For the next couple years, officials in Wayne will be monitoring the North Wayne Dam after water was seen leaking through the joints at its base.
The dam, which the town owns, underwent about $130,000 worth of repairs five years ago, in part to address water that was coming through it.
It’s not clear whether the current leakage is related to those repairs or the damage it was trying to address, but an engineer has looked at the dam and determined its structural integrity isn’t compromised, Town Manager Aaron Chrostowsky said. The dam holds back water from Lovejoy Pond.
After the leak was discovered this year, the engineering firm that helped design the repair five years ago, Wright-Pierce, sent one of its representatives to inspect the dam for free, which Chrostowsky said “was really nice of them.”
“The Lovejoy Pond Dam (as it’s also known) is a stone masonry dam with concrete on the upstream faces of the dam,” the firm wrote in a letter to the town. “Water was observed leaking from several joints between the rocks near the base of the left abutment. The water did not appear discolored or to be conveying silts or other material. Some leakage is common with dry laid stone dams especially at the stone to bedrock interface.”
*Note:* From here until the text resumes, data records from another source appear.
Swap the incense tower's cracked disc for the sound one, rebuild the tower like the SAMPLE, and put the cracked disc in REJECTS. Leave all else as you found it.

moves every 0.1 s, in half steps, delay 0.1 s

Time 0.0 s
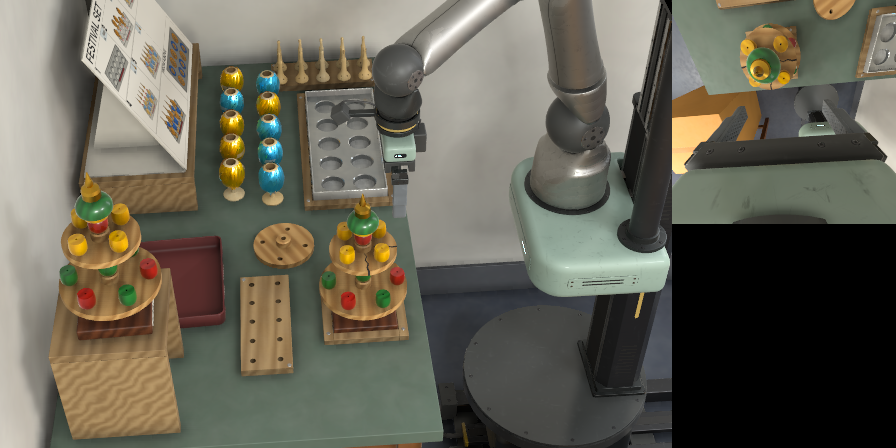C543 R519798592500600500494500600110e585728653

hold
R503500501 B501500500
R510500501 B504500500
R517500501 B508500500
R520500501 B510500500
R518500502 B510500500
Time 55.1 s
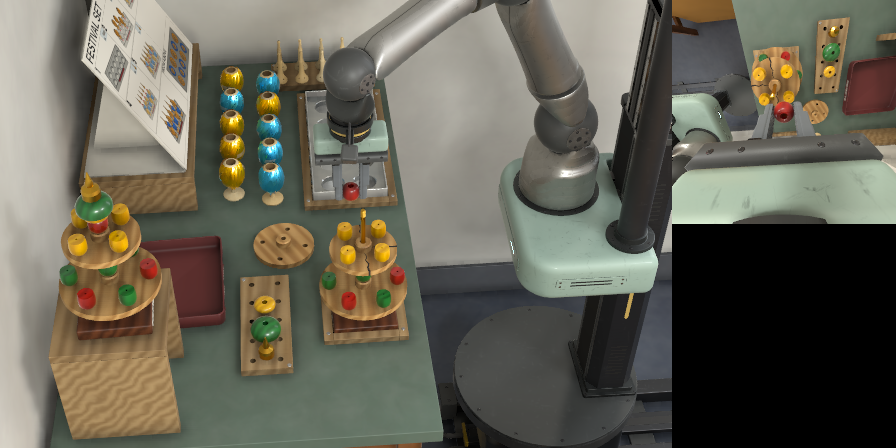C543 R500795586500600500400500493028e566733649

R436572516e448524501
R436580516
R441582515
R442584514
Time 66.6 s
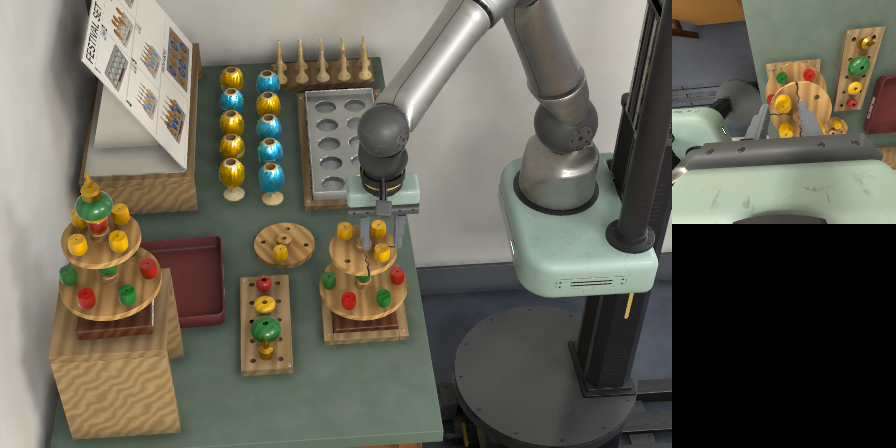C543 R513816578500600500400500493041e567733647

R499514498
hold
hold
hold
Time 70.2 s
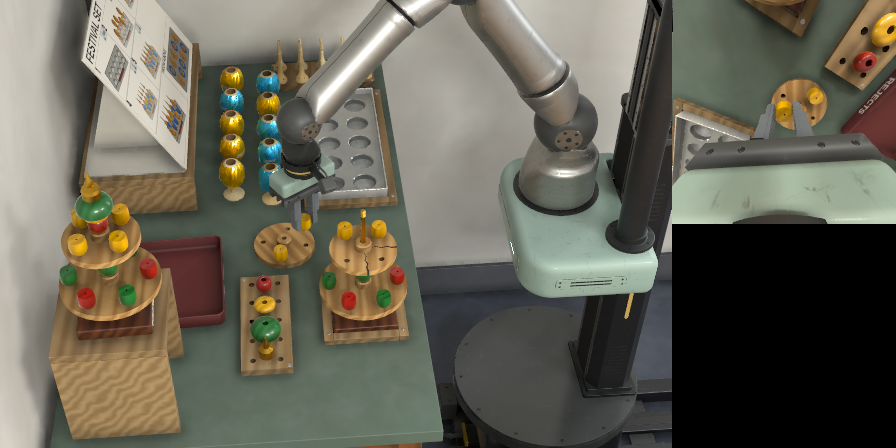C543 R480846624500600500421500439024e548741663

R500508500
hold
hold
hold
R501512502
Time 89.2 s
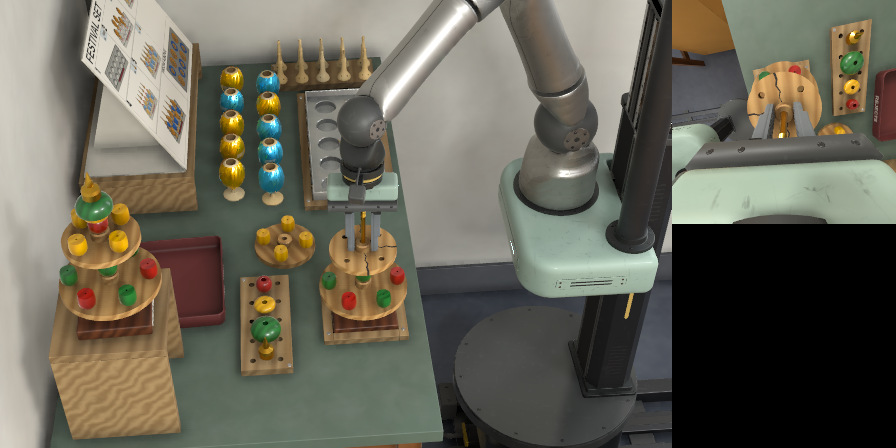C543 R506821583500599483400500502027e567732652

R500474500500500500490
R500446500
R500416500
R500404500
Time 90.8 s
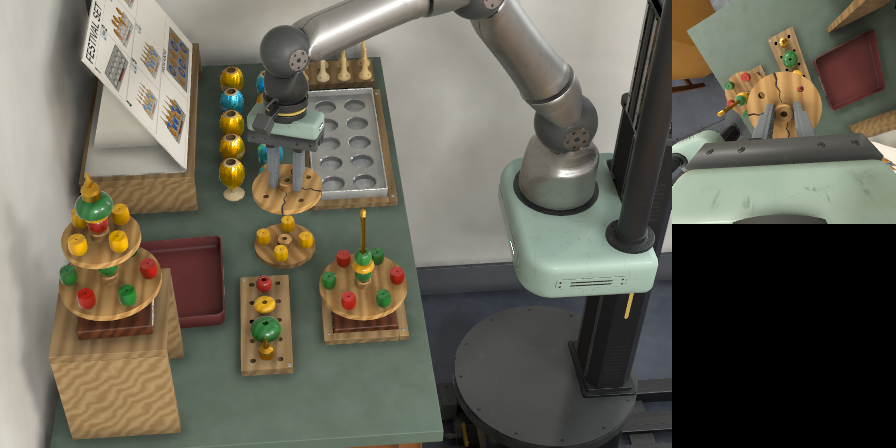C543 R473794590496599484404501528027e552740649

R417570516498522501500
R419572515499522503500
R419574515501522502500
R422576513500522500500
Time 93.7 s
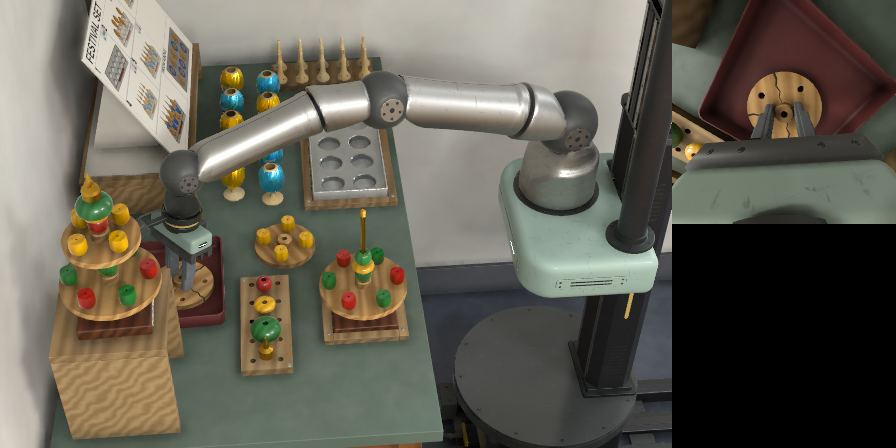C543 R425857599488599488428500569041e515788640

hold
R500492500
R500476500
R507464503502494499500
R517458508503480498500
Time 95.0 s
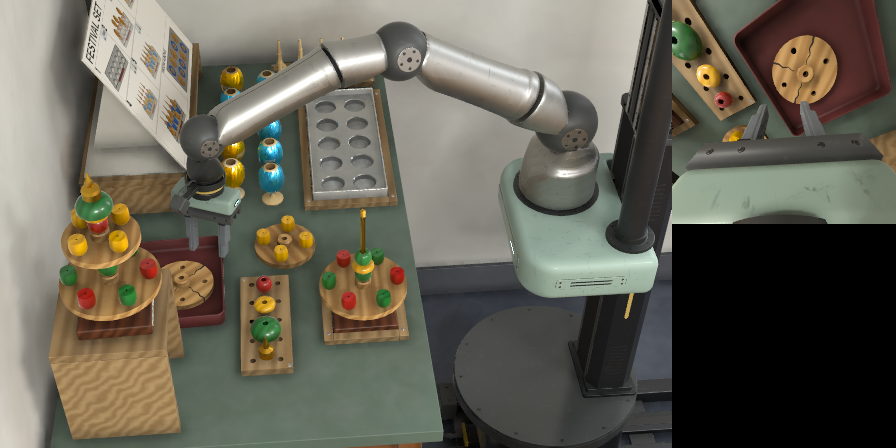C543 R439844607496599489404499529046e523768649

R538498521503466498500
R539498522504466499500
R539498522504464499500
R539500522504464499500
The firm recommended that the town perform annual inspections of the dam, taking photos to determine how the leakage compares with previous years.
“If changes are noted, then further investigation would be required,” the firm wrote.
The firm also recommended lowering the water levels at least a foot below the spillway to see if the leak diminishes, which would indicate whether the source of the leakage is at the top of the dam.
Chrostowsky didn’t work for the town in 2012, and he said he didn’t know whether such leakage was one of the reasons the dam was repaired.